As if coral didn't have enough to worry about - global warming, pollution and excess UV radiation now threaten 60 percent of the world's reef systems - there's a new menace on the block, and it fits in your pocket: sunscreen. According to recent studies, some of the UV filtering ingredients in sunscreen have been proven to cause bleaching in the algae that lives on coral, thus killing the entire structure. The same harmful compounds (including 4-methylbenzylidene camphor, or 4-MBC, and octocrylene, or OC) can also get absorbed by fish and may accumulate over time. Sejal Choksi, program director for environmental watchdog group Baykeeper, told the San Francisco Chronicle "[almost] 80 percent of our water in the U.S. shows trace amounts of chemicals from personal care products, which could be sunscreens, lotions, colognes or medications." The UN World Trade Organization estimates that 78 million tourists - swimmers, snorkelers, divers and others - visit coral reefs each year, releasing between 4,000 to 6,000 tons of sunscreen into the water.
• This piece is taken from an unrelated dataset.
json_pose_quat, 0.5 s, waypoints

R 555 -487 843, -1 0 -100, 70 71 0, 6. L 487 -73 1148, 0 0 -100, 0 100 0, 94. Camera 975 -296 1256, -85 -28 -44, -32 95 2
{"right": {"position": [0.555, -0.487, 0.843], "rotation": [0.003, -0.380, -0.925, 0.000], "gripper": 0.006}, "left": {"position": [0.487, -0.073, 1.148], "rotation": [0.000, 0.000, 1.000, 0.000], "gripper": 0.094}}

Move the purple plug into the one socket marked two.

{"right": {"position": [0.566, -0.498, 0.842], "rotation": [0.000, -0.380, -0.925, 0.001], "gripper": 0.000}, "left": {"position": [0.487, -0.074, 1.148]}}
Several marine reserves in Mexico - Xel-Ha and Xcaret - have banned the use of sunscreens that use oils and chemical ingredients. The issue puts travelers in a difficult position: slathering on sunscreen wards off skin cancer but contributes to the destruction of critical environmental diversity. Natural sunscreens present a good alternative: the nonprofit Environmental Working Group maintains a list of health and beauty products that use only natural ingredients - no chemical additives. You can find them online at www.cosmeticsdatabase.com/wordsearch.php?query=sunscreen.